Several months ago, I talked about one indicator that games are becoming mainstream: seeing flagship franchises such as Mario, LittleBigPlanet, Medal of Honor, and Red Dead Redemption being advertised in train stations and on the sides of buses. (And since then, I’ve seen train station ads for LittleBigPlanet 2, though their slogan isn’t quite as memorable as the “On my planet, the stock market isn’t so scary” used to advertise the original game two years ago.)

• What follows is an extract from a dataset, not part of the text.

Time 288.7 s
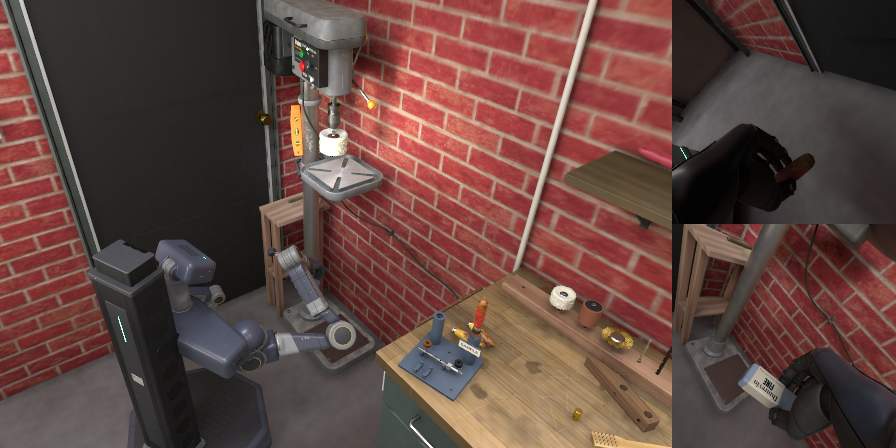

This weekend, I saw another indicator, this time for board games. No less august a publication than the Financial Times ran an interview with Michael Lewis, of Liar’s Poker/The Blind Side/The Big Short fame. Were Tim Harford, the FT journalist and economics correspondent, and Lewis chatting over a good meal? (Lunch with the FT is an interview series published every weekend.) Were they chatting over the cricket? Nope, they were chatting over a game of Saint Petersburg.
Of course, one swallow does not a summer make. I understand that Tim Harford is a board gamer*, which is probably why he embarked on this project in the first place, but I don’t see journalists all around the world rushing to their nearest board game shops in order to obtain props for their next interviews. But the FT’s willingness to run with this*, and Lewis’ willingness to be interviewed over a board game, seem to be encouraging signs of gaming (at least, in non-electronic form) being “socially acceptable”. Who knows? Maybe in ten or twenty years’ time, we’ll see “RTS with the FT”.
* He mentions this in an article he previously wrote about Spiel, the German board game convention held at Essen.
** Not for the first time. The FT ran a “Monopoly with the FT” story in December ’10, where the interviewees were a pair of property developers.